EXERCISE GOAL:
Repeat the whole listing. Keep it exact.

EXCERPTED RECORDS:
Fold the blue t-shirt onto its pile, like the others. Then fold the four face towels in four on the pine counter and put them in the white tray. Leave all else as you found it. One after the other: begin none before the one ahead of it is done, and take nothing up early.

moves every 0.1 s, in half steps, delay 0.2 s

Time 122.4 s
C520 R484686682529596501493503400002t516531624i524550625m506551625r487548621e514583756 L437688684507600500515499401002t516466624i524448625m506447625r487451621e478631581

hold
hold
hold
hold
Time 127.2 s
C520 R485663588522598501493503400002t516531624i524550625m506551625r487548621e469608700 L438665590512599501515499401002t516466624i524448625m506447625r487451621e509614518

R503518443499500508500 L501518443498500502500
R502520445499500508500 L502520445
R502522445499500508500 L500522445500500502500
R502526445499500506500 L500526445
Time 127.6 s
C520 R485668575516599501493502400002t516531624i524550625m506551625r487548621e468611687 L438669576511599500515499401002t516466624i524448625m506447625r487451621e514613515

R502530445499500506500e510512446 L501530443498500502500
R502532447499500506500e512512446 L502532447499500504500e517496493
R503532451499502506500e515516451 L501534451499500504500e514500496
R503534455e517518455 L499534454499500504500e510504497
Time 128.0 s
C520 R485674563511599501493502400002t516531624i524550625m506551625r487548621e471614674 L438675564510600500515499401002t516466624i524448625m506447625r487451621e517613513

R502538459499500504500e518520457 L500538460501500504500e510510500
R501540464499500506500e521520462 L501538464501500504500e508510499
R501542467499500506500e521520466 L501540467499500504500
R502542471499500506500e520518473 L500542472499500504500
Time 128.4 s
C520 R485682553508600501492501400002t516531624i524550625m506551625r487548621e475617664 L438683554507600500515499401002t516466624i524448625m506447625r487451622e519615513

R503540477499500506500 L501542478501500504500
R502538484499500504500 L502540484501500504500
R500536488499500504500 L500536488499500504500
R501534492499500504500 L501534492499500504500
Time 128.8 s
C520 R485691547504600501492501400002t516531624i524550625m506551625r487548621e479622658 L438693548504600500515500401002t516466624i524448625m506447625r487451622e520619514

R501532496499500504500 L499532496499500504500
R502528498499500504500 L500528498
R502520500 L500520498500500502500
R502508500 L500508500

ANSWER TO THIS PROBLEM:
Fold the blue t-shirt onto its pile, like the others. Then fold the four face towels in four on the pine counter and put them in the white tray. Leave all else as you found it. One after the other: begin none before the one ahead of it is done, and take nothing up early.

moves every 0.1 s, in half steps, delay 0.2 s

Time 122.4 s
C520 R484686682529596501493503400002t516531624i524550625m506551625r487548621e514583756 L437688684507600500515499401002t516466624i524448625m506447625r487451621e478631581

hold
hold
hold
hold
Time 127.2 s
C520 R485663588522598501493503400002t516531624i524550625m506551625r487548621e469608700 L438665590512599501515499401002t516466624i524448625m506447625r487451621e509614518

R503518443499500508500 L501518443498500502500
R502520445499500508500 L502520445
R502522445499500508500 L500522445500500502500
R502526445499500506500 L500526445
Time 127.6 s
C520 R485668575516599501493502400002t516531624i524550625m506551625r487548621e468611687 L438669576511599500515499401002t516466624i524448625m506447625r487451621e514613515

R502530445499500506500e510512446 L501530443498500502500
R502532447499500506500e512512446 L502532447499500504500e517496493
R503532451499502506500e515516451 L501534451499500504500e514500496
R503534455e517518455 L499534454499500504500e510504497
Time 128.0 s
C520 R485674563511599501493502400002t516531624i524550625m506551625r487548621e471614674 L438675564510600500515499401002t516466624i524448625m506447625r487451621e517613513

R502538459499500504500e518520457 L500538460501500504500e510510500
R501540464499500506500e521520462 L501538464501500504500e508510499
R501542467499500506500e521520466 L501540467499500504500
R502542471499500506500e520518473 L500542472499500504500
Time 128.4 s
C520 R485682553508600501492501400002t516531624i524550625m506551625r487548621e475617664 L438683554507600500515499401002t516466624i524448625m506447625r487451622e519615513

R503540477499500506500 L501542478501500504500
R502538484499500504500 L502540484501500504500
R500536488499500504500 L500536488499500504500
R501534492499500504500 L501534492499500504500
Time 128.8 s
C520 R485691547504600501492501400002t516531624i524550625m506551625r487548621e479622658 L438693548504600500515500401002t516466624i524448625m506447625r487451622e520619514

R501532496499500504500 L499532496499500504500
R502528498499500504500 L500528498
R502520500 L500520498500500502500
R502508500 L500508500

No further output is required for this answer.